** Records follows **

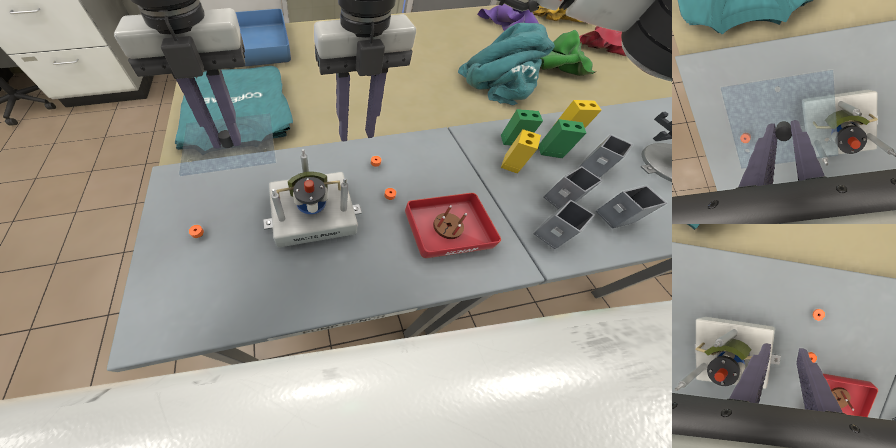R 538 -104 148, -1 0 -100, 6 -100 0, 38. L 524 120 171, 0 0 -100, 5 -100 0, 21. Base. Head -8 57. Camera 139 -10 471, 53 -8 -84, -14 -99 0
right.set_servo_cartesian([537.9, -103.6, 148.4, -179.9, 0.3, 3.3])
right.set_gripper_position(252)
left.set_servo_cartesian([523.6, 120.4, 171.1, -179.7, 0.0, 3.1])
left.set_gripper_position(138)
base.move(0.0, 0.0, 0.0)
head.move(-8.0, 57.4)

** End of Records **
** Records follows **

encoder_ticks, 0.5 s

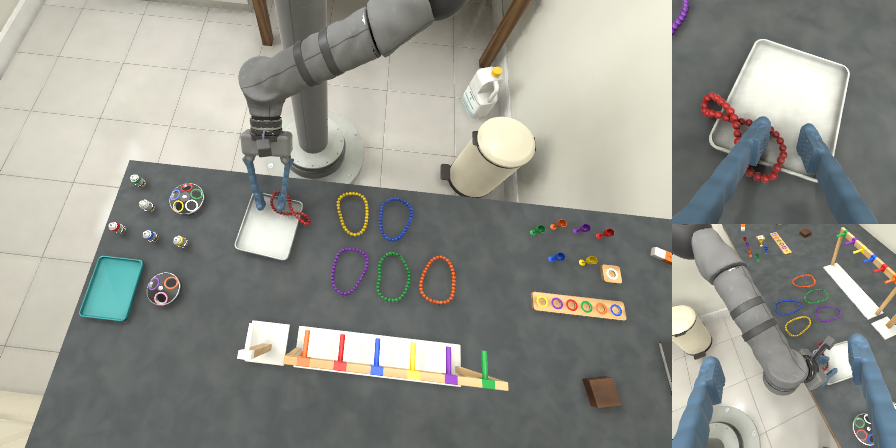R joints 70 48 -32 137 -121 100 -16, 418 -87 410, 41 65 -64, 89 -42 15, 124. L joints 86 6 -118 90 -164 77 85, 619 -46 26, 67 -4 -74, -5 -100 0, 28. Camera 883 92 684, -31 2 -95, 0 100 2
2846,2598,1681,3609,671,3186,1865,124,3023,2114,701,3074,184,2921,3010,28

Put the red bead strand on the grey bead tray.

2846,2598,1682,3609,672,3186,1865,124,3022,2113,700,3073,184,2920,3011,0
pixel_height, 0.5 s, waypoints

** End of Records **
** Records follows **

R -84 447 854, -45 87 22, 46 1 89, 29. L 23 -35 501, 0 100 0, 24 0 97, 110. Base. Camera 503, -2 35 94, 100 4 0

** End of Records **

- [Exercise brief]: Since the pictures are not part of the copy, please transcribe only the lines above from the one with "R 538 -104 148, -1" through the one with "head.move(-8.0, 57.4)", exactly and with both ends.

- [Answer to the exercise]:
R 538 -104 148, -1 0 -100, 6 -100 0, 38. L 524 120 171, 0 0 -100, 5 -100 0, 21. Base. Head -8 57. Camera 139 -10 471, 53 -8 -84, -14 -99 0
right.set_servo_cartesian([537.9, -103.6, 148.4, -179.9, 0.3, 3.3])
right.set_gripper_position(252)
left.set_servo_cartesian([523.6, 120.4, 171.1, -179.7, 0.0, 3.1])
left.set_gripper_position(138)
base.move(0.0, 0.0, 0.0)
head.move(-8.0, 57.4)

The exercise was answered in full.